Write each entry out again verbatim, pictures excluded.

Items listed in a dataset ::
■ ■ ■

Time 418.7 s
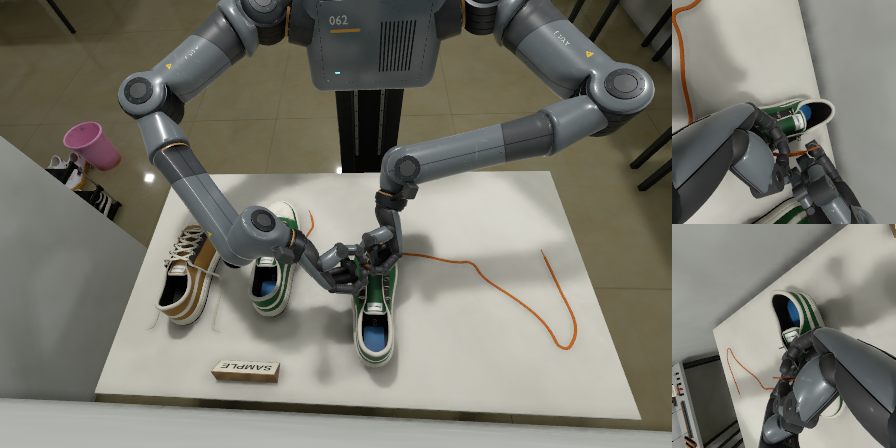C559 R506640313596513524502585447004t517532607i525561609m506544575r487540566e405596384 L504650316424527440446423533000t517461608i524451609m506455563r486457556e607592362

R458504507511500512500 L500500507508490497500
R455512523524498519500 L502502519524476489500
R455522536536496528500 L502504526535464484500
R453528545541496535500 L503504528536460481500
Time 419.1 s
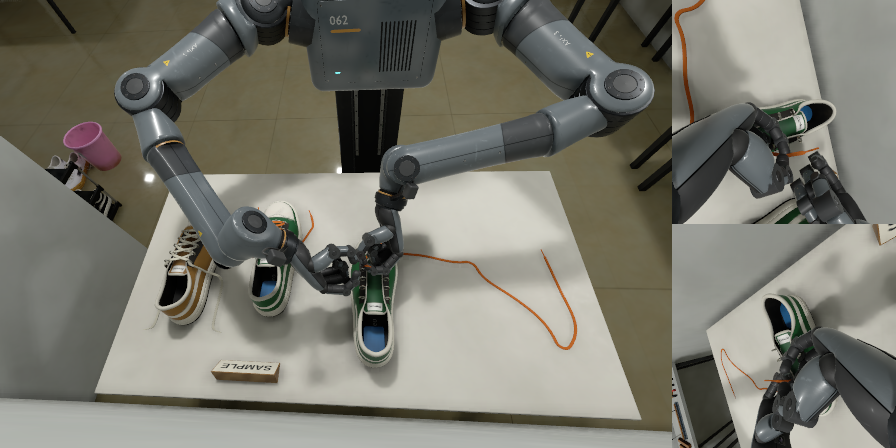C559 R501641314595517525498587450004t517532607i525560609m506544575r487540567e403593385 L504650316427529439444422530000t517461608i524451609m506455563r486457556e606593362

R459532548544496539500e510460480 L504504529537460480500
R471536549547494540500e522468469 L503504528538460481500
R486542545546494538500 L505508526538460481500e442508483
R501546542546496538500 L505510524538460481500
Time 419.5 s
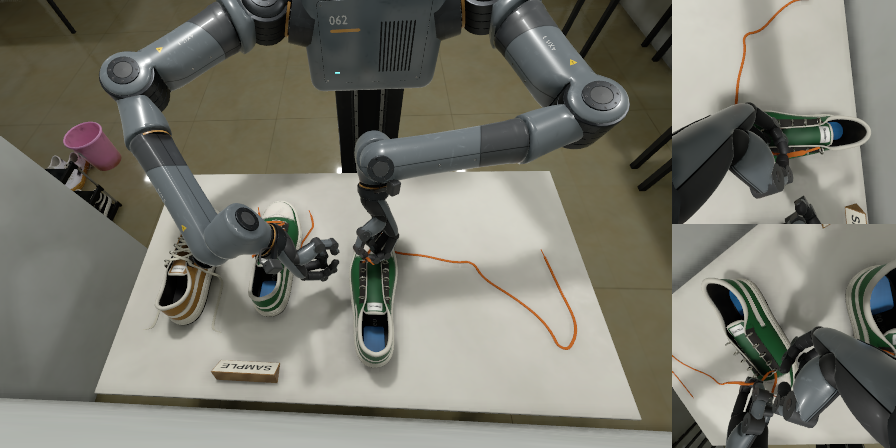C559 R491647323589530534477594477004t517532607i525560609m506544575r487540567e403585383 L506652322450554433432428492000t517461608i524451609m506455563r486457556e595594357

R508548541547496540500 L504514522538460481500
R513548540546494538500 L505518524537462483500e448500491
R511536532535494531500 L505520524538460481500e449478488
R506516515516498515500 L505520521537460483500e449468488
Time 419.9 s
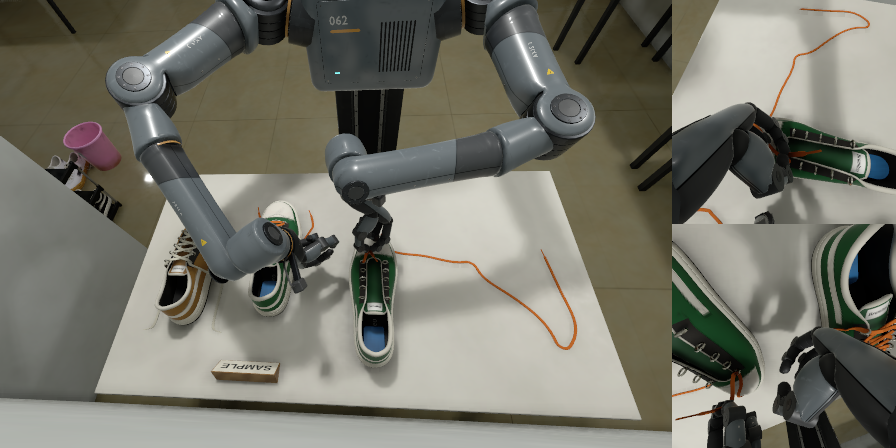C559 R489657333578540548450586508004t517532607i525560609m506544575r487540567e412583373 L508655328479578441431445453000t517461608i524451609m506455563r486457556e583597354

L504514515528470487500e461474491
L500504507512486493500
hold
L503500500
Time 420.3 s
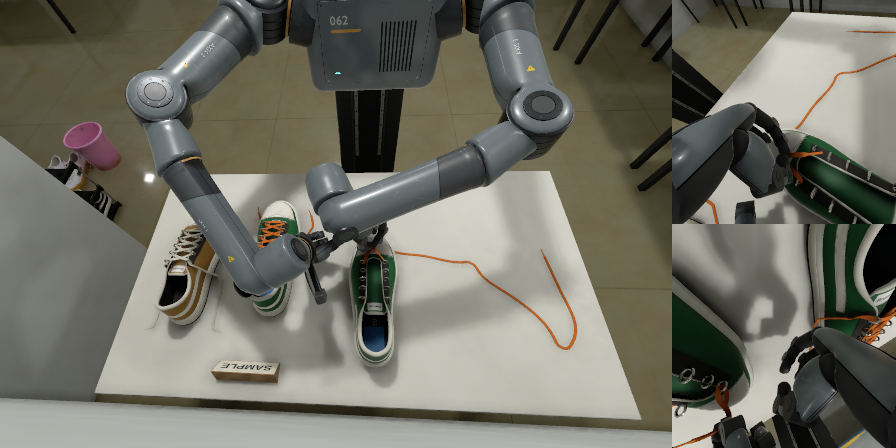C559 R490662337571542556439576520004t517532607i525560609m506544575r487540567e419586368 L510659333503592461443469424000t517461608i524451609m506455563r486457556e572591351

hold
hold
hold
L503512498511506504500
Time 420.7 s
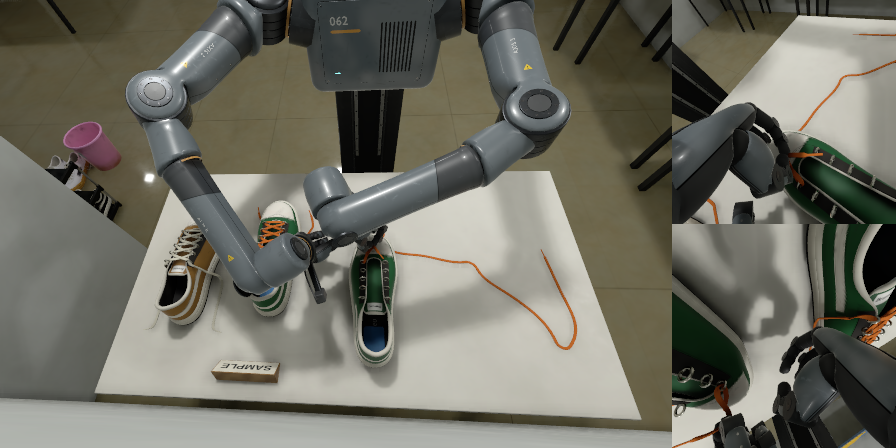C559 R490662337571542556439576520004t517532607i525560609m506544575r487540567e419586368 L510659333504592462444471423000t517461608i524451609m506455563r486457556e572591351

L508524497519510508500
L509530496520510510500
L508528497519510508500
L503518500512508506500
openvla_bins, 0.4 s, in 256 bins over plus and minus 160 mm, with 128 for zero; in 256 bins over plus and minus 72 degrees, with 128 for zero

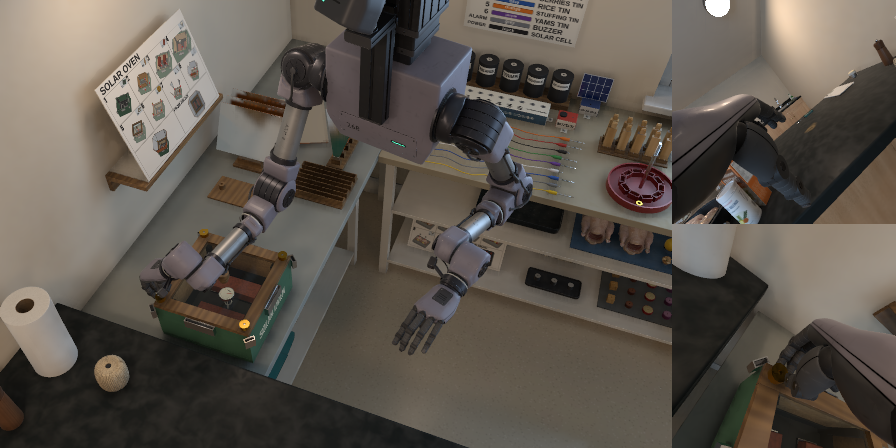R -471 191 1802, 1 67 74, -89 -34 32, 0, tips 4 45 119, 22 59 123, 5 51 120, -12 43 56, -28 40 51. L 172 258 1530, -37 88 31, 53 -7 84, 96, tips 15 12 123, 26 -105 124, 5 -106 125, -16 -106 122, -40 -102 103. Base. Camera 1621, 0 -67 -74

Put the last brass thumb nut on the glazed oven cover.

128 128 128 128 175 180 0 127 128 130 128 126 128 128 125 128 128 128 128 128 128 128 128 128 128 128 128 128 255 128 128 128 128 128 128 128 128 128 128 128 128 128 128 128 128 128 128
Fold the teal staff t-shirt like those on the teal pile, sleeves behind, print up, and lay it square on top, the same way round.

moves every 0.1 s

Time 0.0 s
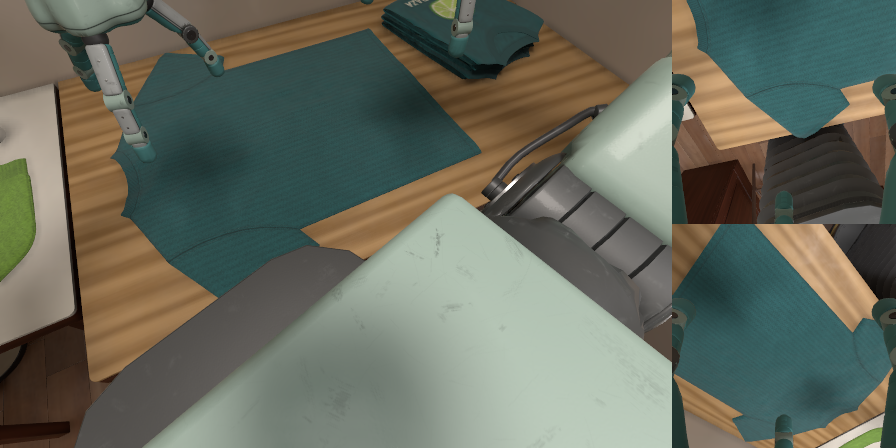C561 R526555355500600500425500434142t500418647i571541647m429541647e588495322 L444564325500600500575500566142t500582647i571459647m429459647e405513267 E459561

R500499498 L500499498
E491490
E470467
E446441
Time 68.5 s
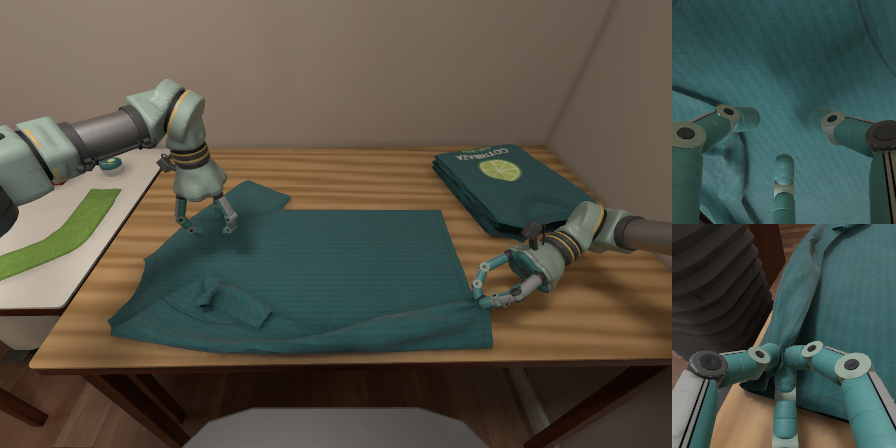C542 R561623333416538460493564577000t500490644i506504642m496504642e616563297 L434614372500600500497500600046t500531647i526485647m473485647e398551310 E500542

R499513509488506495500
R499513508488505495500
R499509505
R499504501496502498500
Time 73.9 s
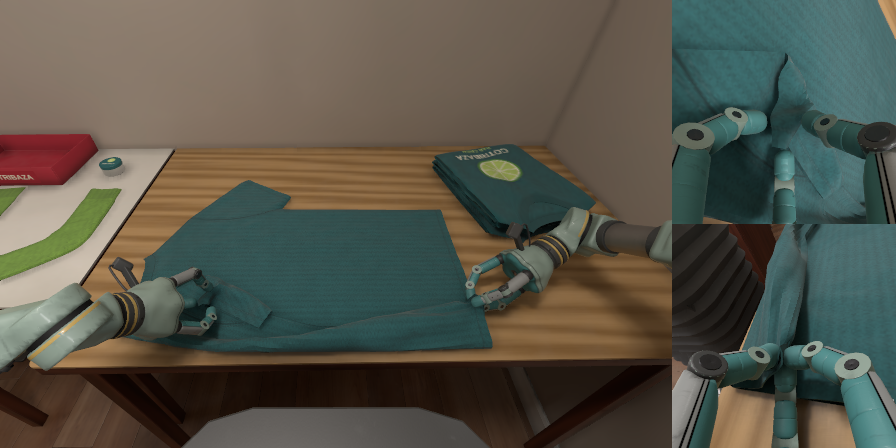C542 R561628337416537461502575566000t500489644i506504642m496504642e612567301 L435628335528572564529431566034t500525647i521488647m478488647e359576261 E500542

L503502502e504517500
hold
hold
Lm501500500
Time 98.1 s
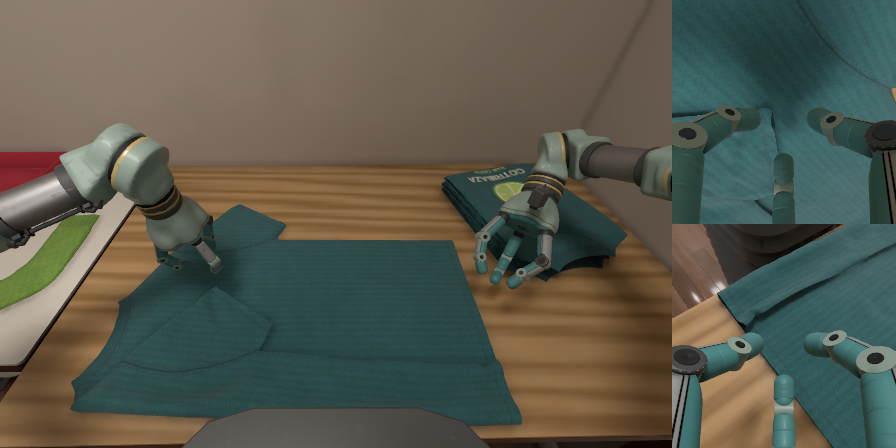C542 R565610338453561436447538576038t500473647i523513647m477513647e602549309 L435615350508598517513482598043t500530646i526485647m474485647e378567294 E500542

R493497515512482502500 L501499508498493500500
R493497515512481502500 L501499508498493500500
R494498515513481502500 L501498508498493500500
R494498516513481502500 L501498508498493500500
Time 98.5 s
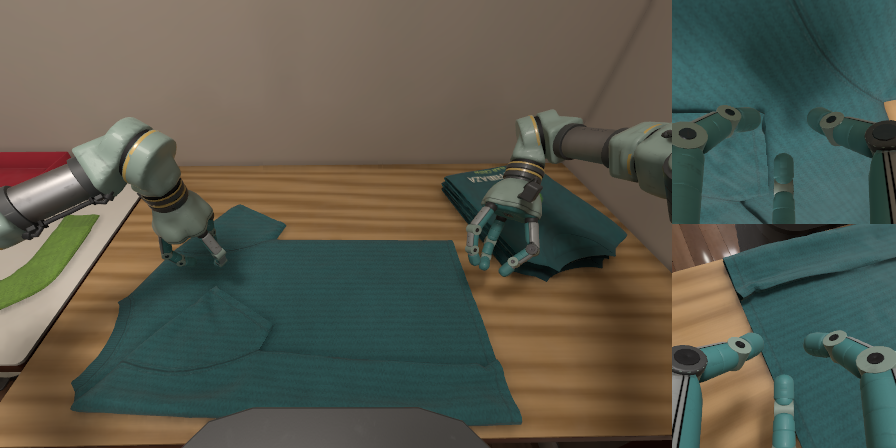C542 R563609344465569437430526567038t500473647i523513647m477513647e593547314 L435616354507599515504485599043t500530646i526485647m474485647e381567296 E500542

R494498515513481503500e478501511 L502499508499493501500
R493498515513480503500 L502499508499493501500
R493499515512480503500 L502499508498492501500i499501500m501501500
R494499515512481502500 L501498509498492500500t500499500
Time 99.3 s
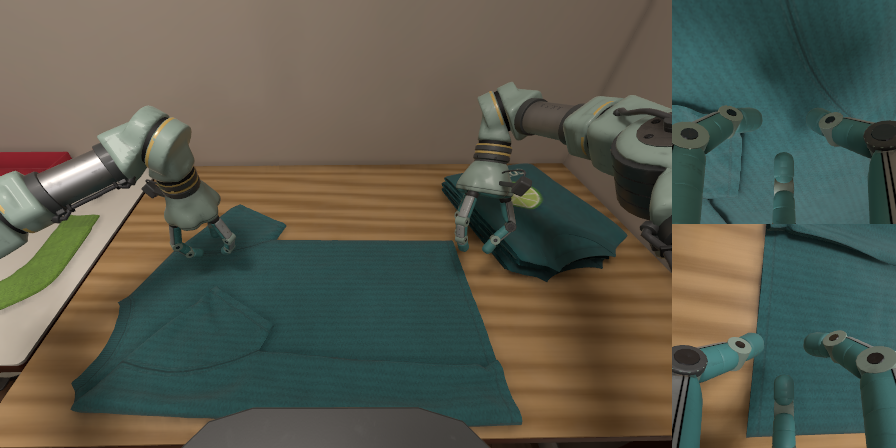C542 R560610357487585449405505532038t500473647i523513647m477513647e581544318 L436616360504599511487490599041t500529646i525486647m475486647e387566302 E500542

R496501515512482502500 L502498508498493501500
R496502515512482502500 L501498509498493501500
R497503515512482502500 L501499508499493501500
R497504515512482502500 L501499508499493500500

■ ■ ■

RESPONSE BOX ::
Time 418.7 s
C559 R506640313596513524502585447004t517532607i525561609m506544575r487540566e405596384 L504650316424527440446423533000t517461608i524451609m506455563r486457556e607592362

R458504507511500512500 L500500507508490497500
R455512523524498519500 L502502519524476489500
R455522536536496528500 L502504526535464484500
R453528545541496535500 L503504528536460481500
Time 419.1 s
C559 R501641314595517525498587450004t517532607i525560609m506544575r487540567e403593385 L504650316427529439444422530000t517461608i524451609m506455563r486457556e606593362

R459532548544496539500e510460480 L504504529537460480500
R471536549547494540500e522468469 L503504528538460481500
R486542545546494538500 L505508526538460481500e442508483
R501546542546496538500 L505510524538460481500
Time 419.5 s
C559 R491647323589530534477594477004t517532607i525560609m506544575r487540567e403585383 L506652322450554433432428492000t517461608i524451609m506455563r486457556e595594357

R508548541547496540500 L504514522538460481500
R513548540546494538500 L505518524537462483500e448500491
R511536532535494531500 L505520524538460481500e449478488
R506516515516498515500 L505520521537460483500e449468488
Time 419.9 s
C559 R489657333578540548450586508004t517532607i525560609m506544575r487540567e412583373 L508655328479578441431445453000t517461608i524451609m506455563r486457556e583597354

L504514515528470487500e461474491
L500504507512486493500
hold
L503500500
Time 420.3 s
C559 R490662337571542556439576520004t517532607i525560609m506544575r487540567e419586368 L510659333503592461443469424000t517461608i524451609m506455563r486457556e572591351

hold
hold
hold
L503512498511506504500
Time 420.7 s
C559 R490662337571542556439576520004t517532607i525560609m506544575r487540567e419586368 L510659333504592462444471423000t517461608i524451609m506455563r486457556e572591351

L508524497519510508500
L509530496520510510500
L508528497519510508500
L503518500512508506500
openvla_bins, 0.4 s, in 256 bins over plus and minus 160 mm, with 128 for zero; in 256 bins over plus and minus 72 degrees, with 128 for zero

R -471 191 1802, 1 67 74, -89 -34 32, 0, tips 4 45 119, 22 59 123, 5 51 120, -12 43 56, -28 40 51. L 172 258 1530, -37 88 31, 53 -7 84, 96, tips 15 12 123, 26 -105 124, 5 -106 125, -16 -106 122, -40 -102 103. Base. Camera 1621, 0 -67 -74

Put the last brass thumb nut on the glazed oven cover.

128 128 128 128 175 180 0 127 128 130 128 126 128 128 125 128 128 128 128 128 128 128 128 128 128 128 128 128 255 128 128 128 128 128 128 128 128 128 128 128 128 128 128 128 128 128 128
Fold the teal staff t-shirt like those on the teal pile, sleeves behind, print up, and lay it square on top, the same way round.

moves every 0.1 s

Time 0.0 s
C561 R526555355500600500425500434142t500418647i571541647m429541647e588495322 L444564325500600500575500566142t500582647i571459647m429459647e405513267 E459561

R500499498 L500499498
E491490
E470467
E446441
Time 68.5 s
C542 R561623333416538460493564577000t500490644i506504642m496504642e616563297 L434614372500600500497500600046t500531647i526485647m473485647e398551310 E500542

R499513509488506495500
R499513508488505495500
R499509505
R499504501496502498500
Time 73.9 s
C542 R561628337416537461502575566000t500489644i506504642m496504642e612567301 L435628335528572564529431566034t500525647i521488647m478488647e359576261 E500542

L503502502e504517500
hold
hold
Lm501500500
Time 98.1 s
C542 R565610338453561436447538576038t500473647i523513647m477513647e602549309 L435615350508598517513482598043t500530646i526485647m474485647e378567294 E500542

R493497515512482502500 L501499508498493500500
R493497515512481502500 L501499508498493500500
R494498515513481502500 L501498508498493500500
R494498516513481502500 L501498508498493500500
Time 98.5 s
C542 R563609344465569437430526567038t500473647i523513647m477513647e593547314 L435616354507599515504485599043t500530646i526485647m474485647e381567296 E500542

R494498515513481503500e478501511 L502499508499493501500
R493498515513480503500 L502499508499493501500
R493499515512480503500 L502499508498492501500i499501500m501501500
R494499515512481502500 L501498509498492500500t500499500
Time 99.3 s
C542 R560610357487585449405505532038t500473647i523513647m477513647e581544318 L436616360504599511487490599041t500529646i525486647m475486647e387566302 E500542

R496501515512482502500 L502498508498493501500
R496502515512482502500 L501498509498493501500
R497503515512482502500 L501499508499493501500
R497504515512482502500 L501499508499493500500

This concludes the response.